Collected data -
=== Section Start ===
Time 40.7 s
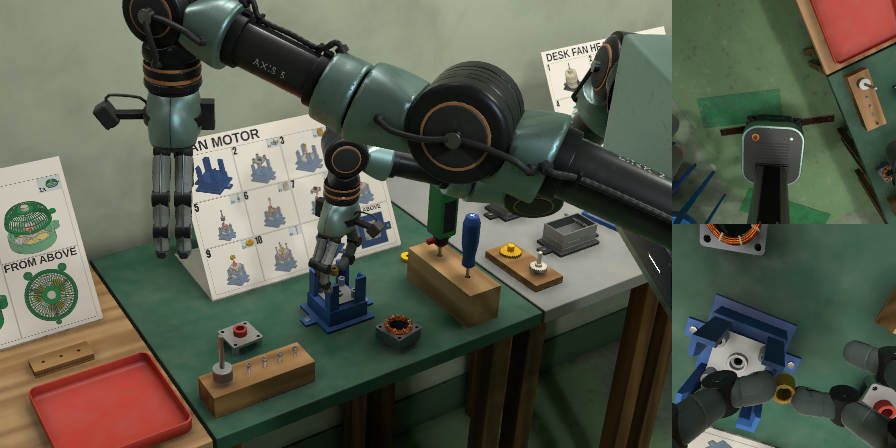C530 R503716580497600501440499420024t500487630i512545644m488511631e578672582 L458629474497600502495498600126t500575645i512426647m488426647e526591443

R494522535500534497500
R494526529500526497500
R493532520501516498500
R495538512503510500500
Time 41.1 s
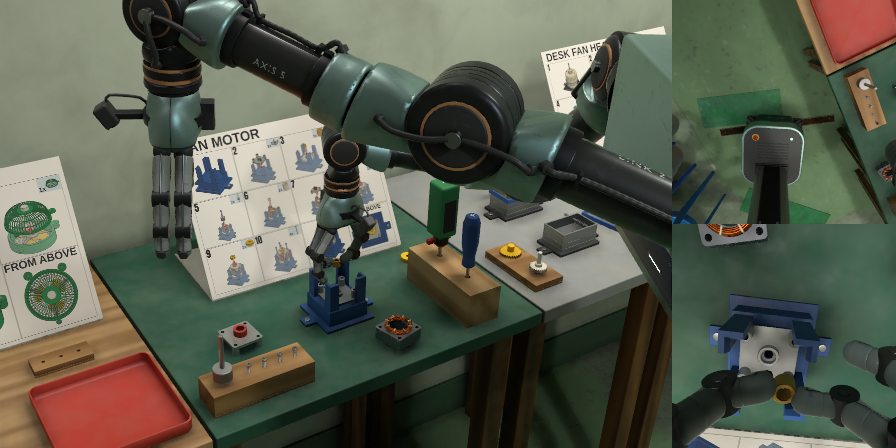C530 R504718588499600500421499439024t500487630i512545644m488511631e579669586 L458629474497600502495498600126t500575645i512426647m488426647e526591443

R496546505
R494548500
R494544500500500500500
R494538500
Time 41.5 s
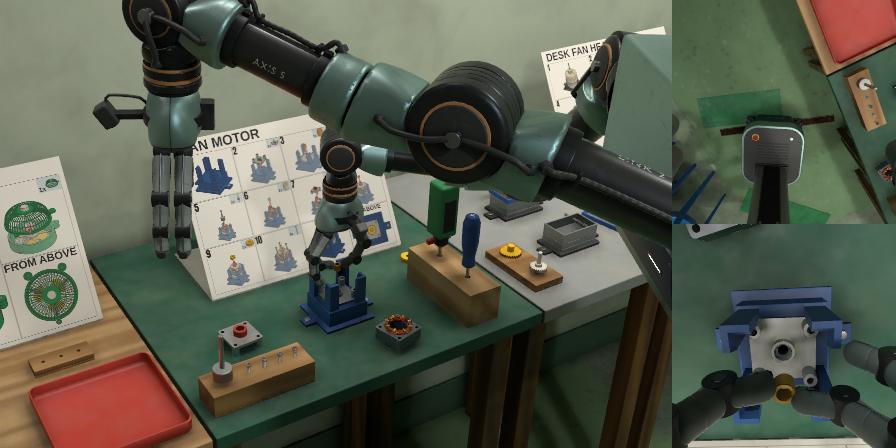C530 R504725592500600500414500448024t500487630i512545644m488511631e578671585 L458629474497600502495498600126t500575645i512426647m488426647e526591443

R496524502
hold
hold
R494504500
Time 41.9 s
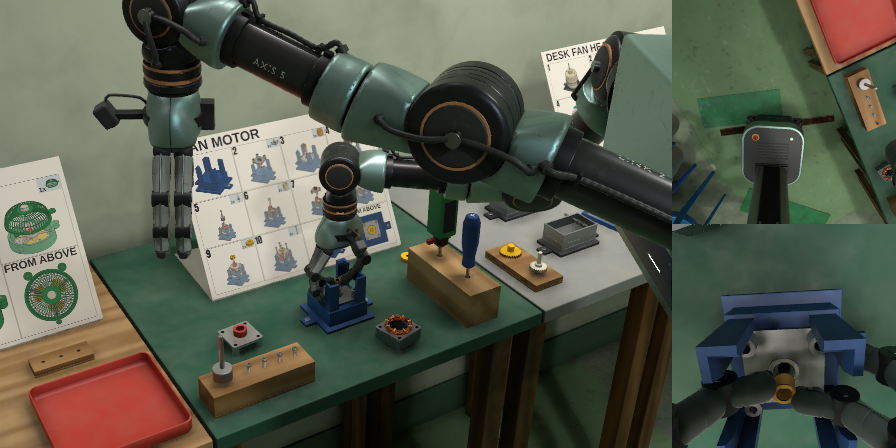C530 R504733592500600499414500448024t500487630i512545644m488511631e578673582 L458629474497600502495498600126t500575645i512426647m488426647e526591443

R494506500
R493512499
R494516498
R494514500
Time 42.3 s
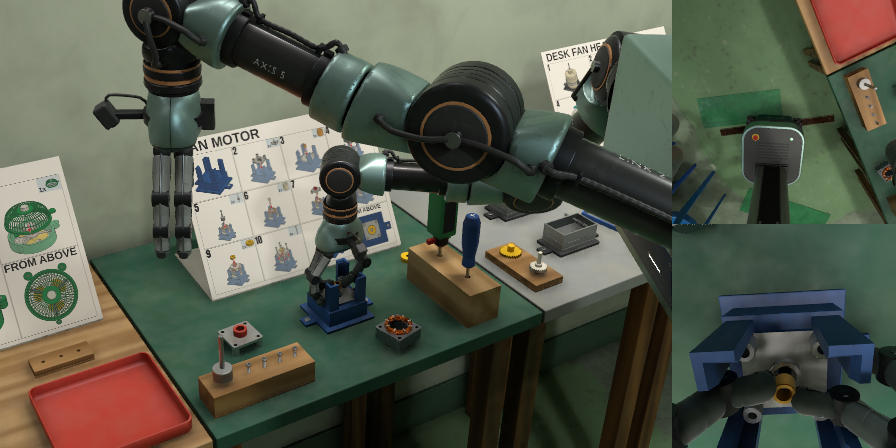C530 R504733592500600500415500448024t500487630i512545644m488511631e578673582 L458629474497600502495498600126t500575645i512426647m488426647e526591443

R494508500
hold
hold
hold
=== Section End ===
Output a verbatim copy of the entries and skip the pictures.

Time 40.7 s
C530 R503716580497600501440499420024t500487630i512545644m488511631e578672582 L458629474497600502495498600126t500575645i512426647m488426647e526591443

R494522535500534497500
R494526529500526497500
R493532520501516498500
R495538512503510500500
Time 41.1 s
C530 R504718588499600500421499439024t500487630i512545644m488511631e579669586 L458629474497600502495498600126t500575645i512426647m488426647e526591443

R496546505
R494548500
R494544500500500500500
R494538500
Time 41.5 s
C530 R504725592500600500414500448024t500487630i512545644m488511631e578671585 L458629474497600502495498600126t500575645i512426647m488426647e526591443

R496524502
hold
hold
R494504500
Time 41.9 s
C530 R504733592500600499414500448024t500487630i512545644m488511631e578673582 L458629474497600502495498600126t500575645i512426647m488426647e526591443

R494506500
R493512499
R494516498
R494514500
Time 42.3 s
C530 R504733592500600500415500448024t500487630i512545644m488511631e578673582 L458629474497600502495498600126t500575645i512426647m488426647e526591443

R494508500
hold
hold
hold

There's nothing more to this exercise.